5 Restaurant Website Mistakes That Cost You Customers
No Online Ordering Option
This is the biggest missed opportunity in the restaurant industry. You have a website, customers find you, they're hungry and ready to order — and there's no way to order online.
They leave. They go to a competitor who does offer online ordering. Or they open DoorDash and place the order there — giving away 20–30% of the sale in commission.
The fix: Add online ordering directly to your website. Modern restaurant website builders make this easy, and it pays for itself almost immediately with the first few orders you capture from third-party apps.
Menu Published as a PDF Instead of HTML
This is one of the most common and damaging restaurant website mistakes. Uploading a PDF of your menu seems easy, but it hurts you in multiple ways:
- Google can't read it properly. PDF menus are poorly indexed by search engines. You're invisible for searches like "chicken parmesan near me."
- Terrible mobile experience. Customers have to pinch, zoom, and scroll horizontally to read a PDF on their phone.
- Impossible to update. Every time you change a price or add an item, you need to create a new PDF and re-upload it.
- Not accessible. PDFs are difficult for screen readers, excluding visually impaired customers.
The fix: Display your menu as native HTML content on your website. Each item should be its own text element — searchable, mobile-friendly, and easy to update. If your website builder supports it, make the menu directly orderable.
Missing or Incorrect Business Hours
Few things frustrate customers more than driving to a restaurant that's supposed to be open — and finding it closed. Or checking the website, seeing hours that look right, and arriving to discover they changed weeks ago.
Common problems:
- Hours on the website don't match Google Business Profile
- Holiday hours aren't updated
- Hours are buried in a footer nobody reads
- No indication of which days you're closed
The fix: Display your hours prominently on your homepage and contact page. Keep them synchronized with your Google Business Profile. Update holiday hours at least a week in advance, and consider adding a banner for temporary changes.
Slow Load Times on Mobile
Over 70% of restaurant website visits come from mobile devices. If your website takes more than 3 seconds to load, you're losing customers before they even see your menu.

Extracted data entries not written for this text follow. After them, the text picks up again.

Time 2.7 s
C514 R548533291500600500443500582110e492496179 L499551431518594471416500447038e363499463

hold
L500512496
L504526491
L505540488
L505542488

Common causes of slow restaurant websites:
- Oversized images that haven't been compressed
- Embedded videos that auto-play
- Heavy scripts from third-party widgets
- Cheap hosting that can't handle traffic spikes
- No image optimization (serving desktop-sized images to mobile devices)
The fix: Use next-gen image formats (WebP, AVIF), compress all images, choose a hosting provider with good performance, and test your site regularly with Google PageSpeed Insights. A fast website doesn't just improve user experience — Google uses page speed as a ranking factor.

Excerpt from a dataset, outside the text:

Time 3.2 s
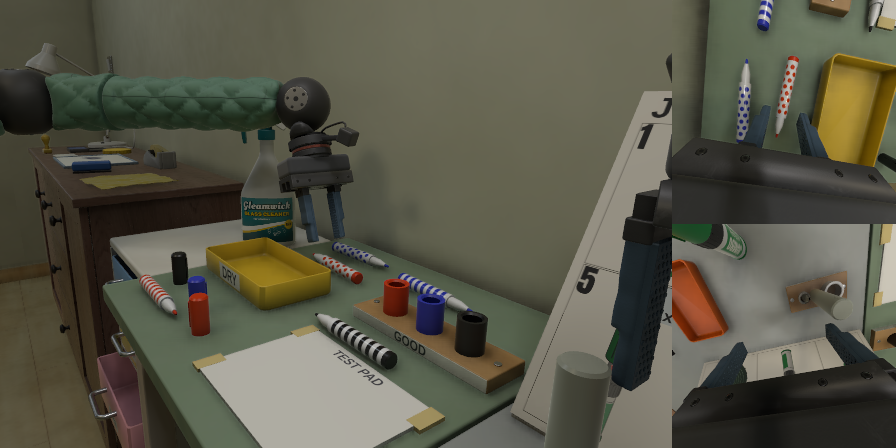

No Google Business Profile Link
Your Google Business Profile is the single most important tool for local restaurant SEO. When someone searches "restaurants near me," Google shows a map with local results — and those results come from Google Business Profiles.

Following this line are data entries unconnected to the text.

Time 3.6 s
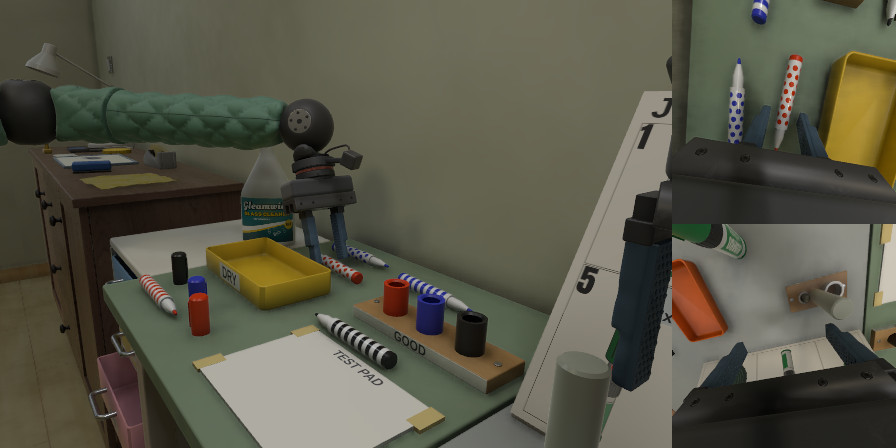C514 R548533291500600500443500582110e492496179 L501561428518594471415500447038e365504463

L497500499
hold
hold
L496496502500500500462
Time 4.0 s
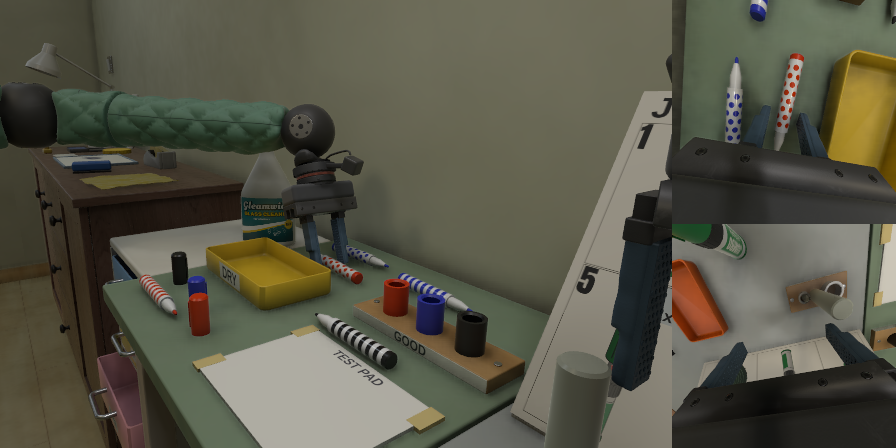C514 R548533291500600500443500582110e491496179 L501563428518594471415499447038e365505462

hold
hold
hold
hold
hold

If your website isn't linked to your Google Business Profile (or vice versa), you're leaving free traffic on the table:
- Your website should link to your Google Business Profile for review management
- Your Google Business Profile should link to your website as the primary URL
- Your ordering link in Google should point to your website, not a third-party app
The fix: Claim your Google Business Profile at business.google.com. Fill out every field: name, address, phone, hours, categories, photos, menu link, ordering link, and website URL. Keep it updated.
Frequently Asked Questions
Why is a PDF menu bad for SEO? Google can't efficiently index and rank content inside a PDF. When your menu is HTML text on your website, Google can match individual menu items to customer searches like "pulled pork sandwich near me." A PDF is essentially invisible to search engines.
How fast should my restaurant website load? Under 3 seconds on mobile. Google considers any page that takes longer than 3 seconds to be "slow" and may rank it lower in search results. Use Google PageSpeed Insights to test your site.
What's the most important page on a restaurant website? Your menu page. It's the most visited page on any restaurant website and the primary reason customers come to your site. Make it fast, mobile-friendly, visually appealing, and — ideally — orderable.